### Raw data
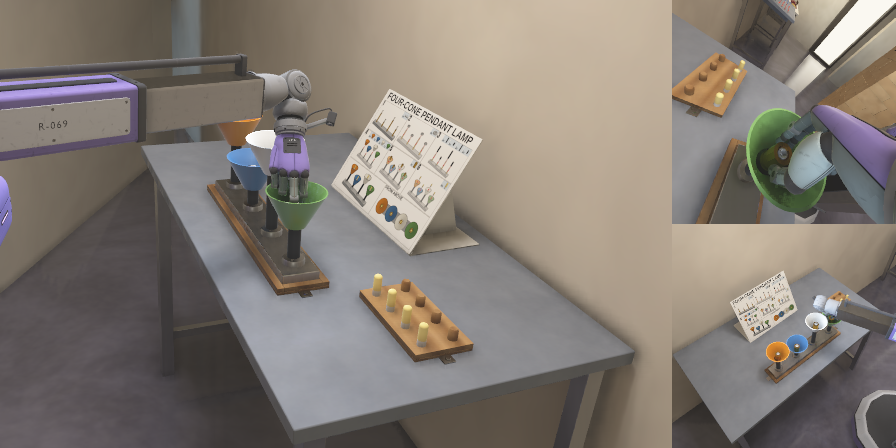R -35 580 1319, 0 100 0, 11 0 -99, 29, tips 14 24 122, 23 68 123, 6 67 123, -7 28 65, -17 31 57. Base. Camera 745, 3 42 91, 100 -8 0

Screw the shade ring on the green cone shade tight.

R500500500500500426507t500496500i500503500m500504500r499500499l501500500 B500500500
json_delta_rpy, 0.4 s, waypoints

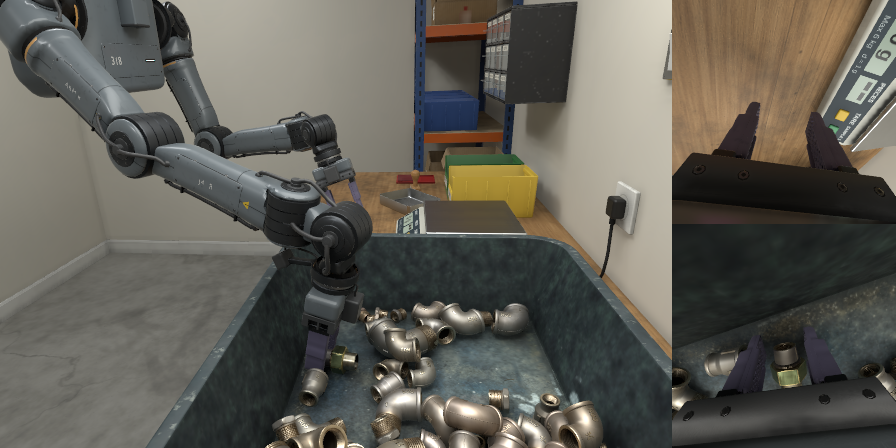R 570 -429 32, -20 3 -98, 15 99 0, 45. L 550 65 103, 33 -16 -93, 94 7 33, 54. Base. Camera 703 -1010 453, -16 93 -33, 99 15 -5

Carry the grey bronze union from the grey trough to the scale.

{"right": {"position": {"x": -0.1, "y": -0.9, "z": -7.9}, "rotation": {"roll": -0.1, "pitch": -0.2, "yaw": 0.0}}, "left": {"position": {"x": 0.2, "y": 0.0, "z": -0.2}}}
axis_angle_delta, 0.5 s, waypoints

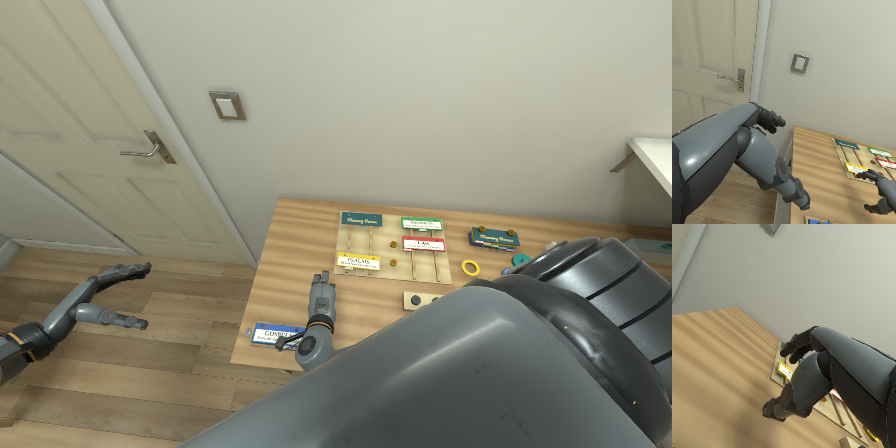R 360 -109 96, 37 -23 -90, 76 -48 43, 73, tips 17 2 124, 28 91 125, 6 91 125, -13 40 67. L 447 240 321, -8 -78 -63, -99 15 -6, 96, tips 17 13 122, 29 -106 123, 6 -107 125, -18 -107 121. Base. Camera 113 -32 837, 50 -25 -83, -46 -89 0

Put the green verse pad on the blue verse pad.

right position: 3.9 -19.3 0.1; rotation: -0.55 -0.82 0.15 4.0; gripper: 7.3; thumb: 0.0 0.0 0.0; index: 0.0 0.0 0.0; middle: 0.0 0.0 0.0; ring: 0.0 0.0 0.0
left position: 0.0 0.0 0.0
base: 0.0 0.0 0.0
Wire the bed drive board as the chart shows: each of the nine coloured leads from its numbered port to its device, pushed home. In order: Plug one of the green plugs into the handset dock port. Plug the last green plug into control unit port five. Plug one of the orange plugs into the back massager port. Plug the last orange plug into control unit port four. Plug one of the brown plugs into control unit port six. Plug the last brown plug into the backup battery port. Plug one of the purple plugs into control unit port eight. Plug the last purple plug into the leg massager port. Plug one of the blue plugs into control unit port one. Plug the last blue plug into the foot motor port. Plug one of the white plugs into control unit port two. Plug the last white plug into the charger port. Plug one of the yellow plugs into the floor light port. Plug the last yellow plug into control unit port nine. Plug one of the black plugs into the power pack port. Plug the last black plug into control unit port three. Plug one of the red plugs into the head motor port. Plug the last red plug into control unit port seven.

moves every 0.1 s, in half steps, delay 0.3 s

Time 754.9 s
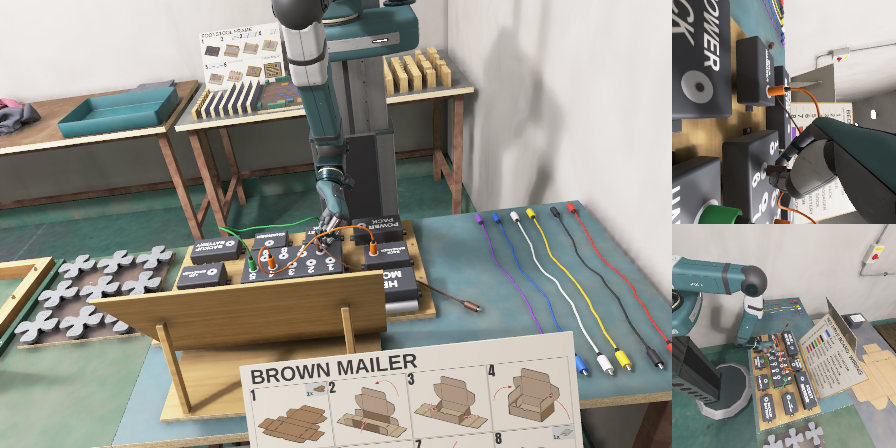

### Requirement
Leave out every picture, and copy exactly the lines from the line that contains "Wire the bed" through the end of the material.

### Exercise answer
Wire the bed drive board as the chart shows: each of the nine coloured leads from its numbered port to its device, pushed home. In order: Plug one of the green plugs into the handset dock port. Plug the last green plug into control unit port five. Plug one of the orange plugs into the back massager port. Plug the last orange plug into control unit port four. Plug one of the brown plugs into control unit port six. Plug the last brown plug into the backup battery port. Plug one of the purple plugs into control unit port eight. Plug the last purple plug into the leg massager port. Plug one of the blue plugs into control unit port one. Plug the last blue plug into the foot motor port. Plug one of the white plugs into control unit port two. Plug the last white plug into the charger port. Plug one of the yellow plugs into the floor light port. Plug the last yellow plug into control unit port nine. Plug one of the black plugs into the power pack port. Plug the last black plug into control unit port three. Plug one of the red plugs into the head motor port. Plug the last red plug into control unit port seven.

moves every 0.1 s, in half steps, delay 0.3 s

Time 754.9 s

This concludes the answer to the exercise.